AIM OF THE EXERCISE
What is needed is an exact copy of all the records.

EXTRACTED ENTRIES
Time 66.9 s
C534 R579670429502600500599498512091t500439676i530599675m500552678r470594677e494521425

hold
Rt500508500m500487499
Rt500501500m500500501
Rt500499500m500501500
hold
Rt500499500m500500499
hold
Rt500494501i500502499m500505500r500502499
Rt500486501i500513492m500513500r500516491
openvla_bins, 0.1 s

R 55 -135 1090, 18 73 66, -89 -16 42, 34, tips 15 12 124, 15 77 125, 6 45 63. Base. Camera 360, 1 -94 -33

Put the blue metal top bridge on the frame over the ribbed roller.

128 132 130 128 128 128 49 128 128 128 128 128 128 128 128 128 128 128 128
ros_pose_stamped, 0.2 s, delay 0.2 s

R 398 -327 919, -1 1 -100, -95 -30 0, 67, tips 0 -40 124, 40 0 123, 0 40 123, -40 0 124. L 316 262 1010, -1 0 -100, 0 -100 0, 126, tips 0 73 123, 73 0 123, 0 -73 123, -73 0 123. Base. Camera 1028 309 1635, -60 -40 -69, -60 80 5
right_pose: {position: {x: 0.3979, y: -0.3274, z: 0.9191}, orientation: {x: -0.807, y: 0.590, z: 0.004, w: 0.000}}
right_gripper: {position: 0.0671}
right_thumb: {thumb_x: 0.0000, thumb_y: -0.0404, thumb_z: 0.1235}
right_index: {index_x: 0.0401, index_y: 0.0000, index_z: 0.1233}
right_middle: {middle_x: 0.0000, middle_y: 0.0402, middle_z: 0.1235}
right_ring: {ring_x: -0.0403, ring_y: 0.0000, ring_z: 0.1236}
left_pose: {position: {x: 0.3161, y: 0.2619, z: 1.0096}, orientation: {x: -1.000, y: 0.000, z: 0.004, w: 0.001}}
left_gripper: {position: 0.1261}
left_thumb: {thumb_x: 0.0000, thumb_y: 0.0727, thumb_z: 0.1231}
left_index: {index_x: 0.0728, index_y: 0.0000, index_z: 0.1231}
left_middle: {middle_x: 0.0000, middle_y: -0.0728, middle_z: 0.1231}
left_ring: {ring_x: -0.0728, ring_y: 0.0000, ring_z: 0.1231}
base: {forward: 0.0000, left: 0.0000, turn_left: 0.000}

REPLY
Time 66.9 s
C534 R579670429502600500599498512091t500439676i530599675m500552678r470594677e494521425

hold
Rt500508500m500487499
Rt500501500m500500501
Rt500499500m500501500
hold
Rt500499500m500500499
hold
Rt500494501i500502499m500505500r500502499
Rt500486501i500513492m500513500r500516491
openvla_bins, 0.1 s

R 55 -135 1090, 18 73 66, -89 -16 42, 34, tips 15 12 124, 15 77 125, 6 45 63. Base. Camera 360, 1 -94 -33

Put the blue metal top bridge on the frame over the ribbed roller.

128 132 130 128 128 128 49 128 128 128 128 128 128 128 128 128 128 128 128
ros_pose_stamped, 0.2 s, delay 0.2 s

R 398 -327 919, -1 1 -100, -95 -30 0, 67, tips 0 -40 124, 40 0 123, 0 40 123, -40 0 124. L 316 262 1010, -1 0 -100, 0 -100 0, 126, tips 0 73 123, 73 0 123, 0 -73 123, -73 0 123. Base. Camera 1028 309 1635, -60 -40 -69, -60 80 5
right_pose: {position: {x: 0.3979, y: -0.3274, z: 0.9191}, orientation: {x: -0.807, y: 0.590, z: 0.004, w: 0.000}}
right_gripper: {position: 0.0671}
right_thumb: {thumb_x: 0.0000, thumb_y: -0.0404, thumb_z: 0.1235}
right_index: {index_x: 0.0401, index_y: 0.0000, index_z: 0.1233}
right_middle: {middle_x: 0.0000, middle_y: 0.0402, middle_z: 0.1235}
right_ring: {ring_x: -0.0403, ring_y: 0.0000, ring_z: 0.1236}
left_pose: {position: {x: 0.3161, y: 0.2619, z: 1.0096}, orientation: {x: -1.000, y: 0.000, z: 0.004, w: 0.001}}
left_gripper: {position: 0.1261}
left_thumb: {thumb_x: 0.0000, thumb_y: 0.0727, thumb_z: 0.1231}
left_index: {index_x: 0.0728, index_y: 0.0000, index_z: 0.1231}
left_middle: {middle_x: 0.0000, middle_y: -0.0728, middle_z: 0.1231}
left_ring: {ring_x: -0.0728, ring_y: 0.0000, ring_z: 0.1231}
base: {forward: 0.0000, left: 0.0000, turn_left: 0.000}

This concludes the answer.